Рассказы о Анне Ахматовой | страница 17
Она рассказывала, что, когда Анненский увлекался какой–то дамой, жена продавала очередную березовую рощу и отправляла его в Швейцарию, откуда он возвращался «исцеленный». Она говорила и писала, что «ослепленные дети» в «Моей тоске» — это его стихи, выброшенные из второго номера журнала «Аполлон». Но это сведения и объяснения, возможно, помогающие понять психологию его творчества, но более навязанные его поэзии, чем его поэзией.
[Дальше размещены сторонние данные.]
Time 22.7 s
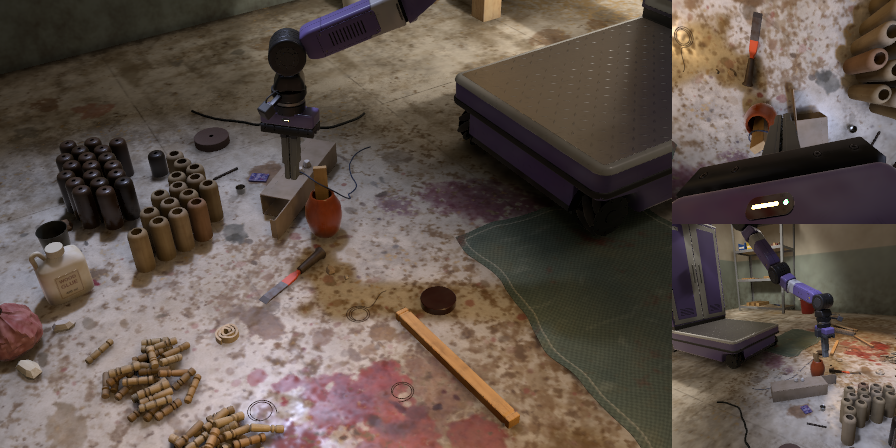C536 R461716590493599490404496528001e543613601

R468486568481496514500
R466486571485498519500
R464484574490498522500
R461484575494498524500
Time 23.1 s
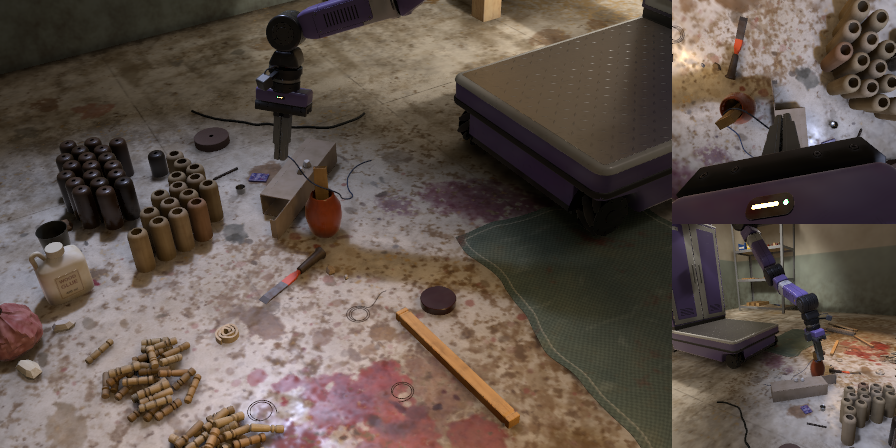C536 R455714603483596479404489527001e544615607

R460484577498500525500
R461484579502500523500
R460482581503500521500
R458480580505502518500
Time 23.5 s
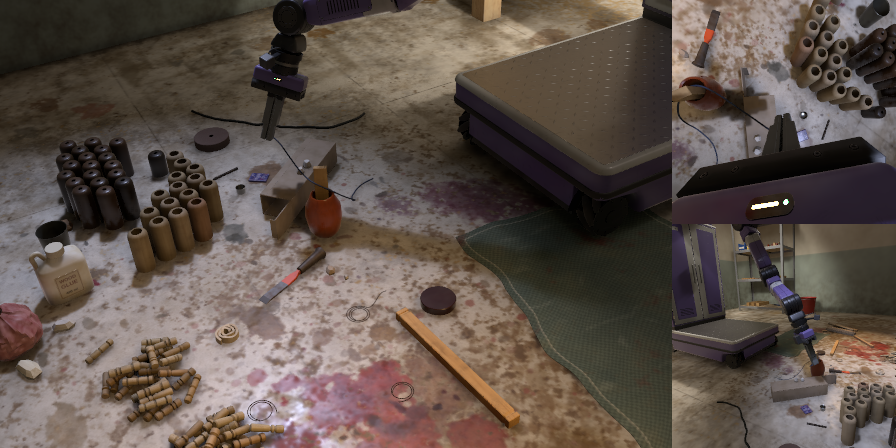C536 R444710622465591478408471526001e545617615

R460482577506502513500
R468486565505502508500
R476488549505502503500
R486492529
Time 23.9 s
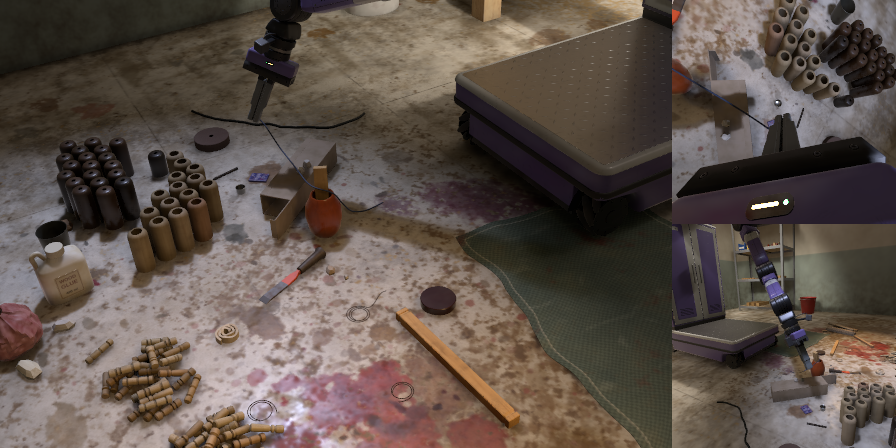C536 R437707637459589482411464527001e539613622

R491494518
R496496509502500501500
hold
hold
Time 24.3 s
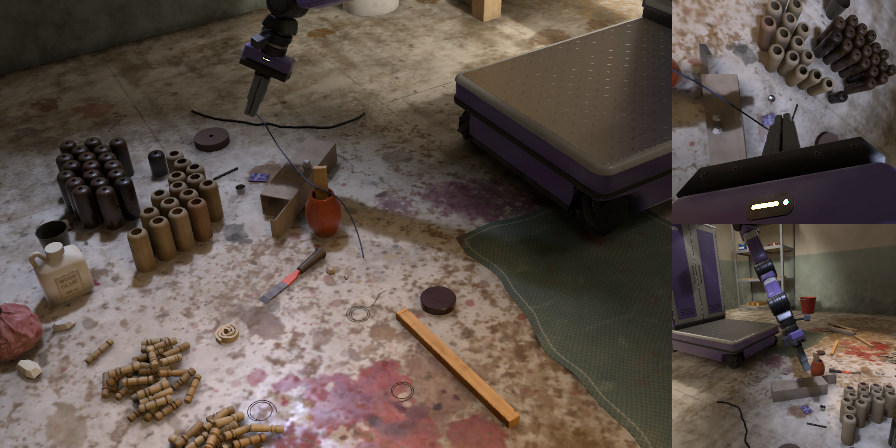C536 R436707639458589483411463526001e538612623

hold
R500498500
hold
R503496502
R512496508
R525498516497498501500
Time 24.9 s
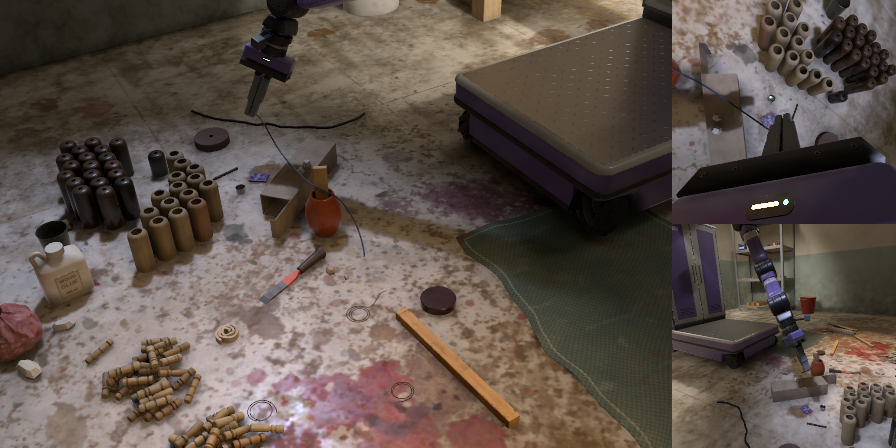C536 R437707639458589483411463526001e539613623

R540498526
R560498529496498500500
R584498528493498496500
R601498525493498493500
Судьба чиновника, судьба педагога ничего не прибавляет его стихам, не становится судьбой поэта в позднейшем, в ахматовском, смысле этого слова. «Считается, что в поэзии двадцатого века испанцы — боги, а русские — полубоги, слишком много у нас самоубийц», — сказала она в день, когда прочла «Дознание» Леона Фелипе. (Непосредственная реакция была: «Каков старик!» — и: «Завидую, что не я» — и восхищение переводом Гелескула.) В таком случае Анненский, разрыв сердца у которого она связывала с переносом публикации стихов в следующий номер, «бог» или «полубог»?
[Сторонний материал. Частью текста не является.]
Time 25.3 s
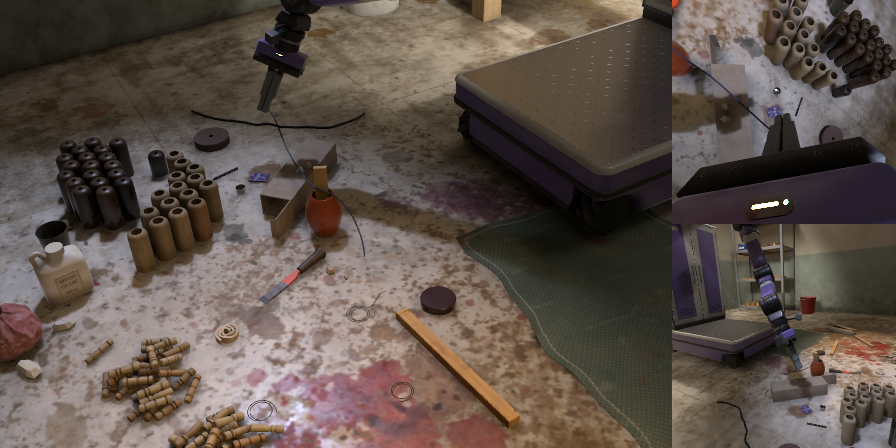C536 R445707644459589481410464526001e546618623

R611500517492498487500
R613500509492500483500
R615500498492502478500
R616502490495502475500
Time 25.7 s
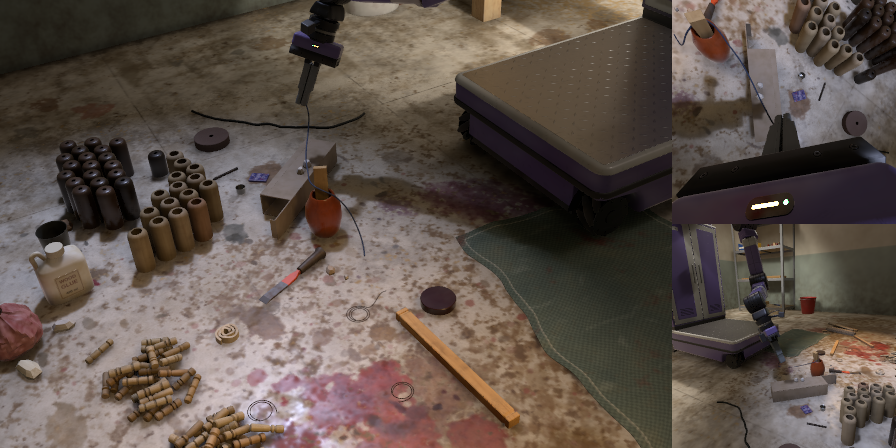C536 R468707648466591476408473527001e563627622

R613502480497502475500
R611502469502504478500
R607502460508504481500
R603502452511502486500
Однажды ослепительным летним ленинградским вечером 1963 года вдруг решили ехать в Комарово. Анна Андреевна, Нина Антоновна Ольшевская, ее сын Борис и я. Пока бегали за коньяком, пока вызывали такси, пока выехали из города, выяснилось, что одиннадцатый час, но солнце стояло высоко и всю дорогу било в глаза, Настроение было приподнятое, поездка отдавала авантюрностью, без подготовки, без обычных сборов, неизвестно, в Будке ли старики Аренсы, ухаживавшие в то лето за Ахматовой. Все по пути доставляло радость, последовательного разговора не было, случайные реплики произносились быстро и весело — в расчете на расположенных и веселых слушателей. Нина Антоновна прикинула, как нам в каком случае разместиться. Я сказал: «Вот приедем, выпьем, а там и разместимся». Анна Андреевна отозвалась: «Вы уверены, что то, что вы говорите, вполне прилично?.. Боря, разве так я воспитывала в детстве вас с братом?» Борис посмотрел на меня с сочувствием. Когда приехали, начало темнеть. Зажгли свечи, ночь была теплая, сосны стояли у самого открытого окна. Возникло странное ощущение, что мы сидим среди них, и одновременно свет, как на картинах де Ля Тура, выхватывал книжную полку, стол, икону. Мы попивали коньяк, переговаривались все реже. Неожиданно для себя — и с неожиданным волнением — я сказал: «Где–то есть стихи такие прекрасные, что все, что написаны здесь, на земле, — Анна Андреевна, простите меня, и ваши тоже, — в сравнении с ними страшная грубость, неблагозвучие, косноязычйе. Единственное земное слово, в них возможное, хотя и самое уродливое, это «прекрасный»… Может быть, какими–то строчками дает о них представление, хотя и самое отдаленное, только Блок…» Прошло несколько мгновений тишины, для меня в ту минуту совершенно естественной. Нина Антоновна и Борис, видя, что Анна Андреевна молчит, стали подтрунивать надо мной в том же стиле, что установился в машине. Внезапно Ахматова очень серьезно произнесла: «Нет, он дело говорит».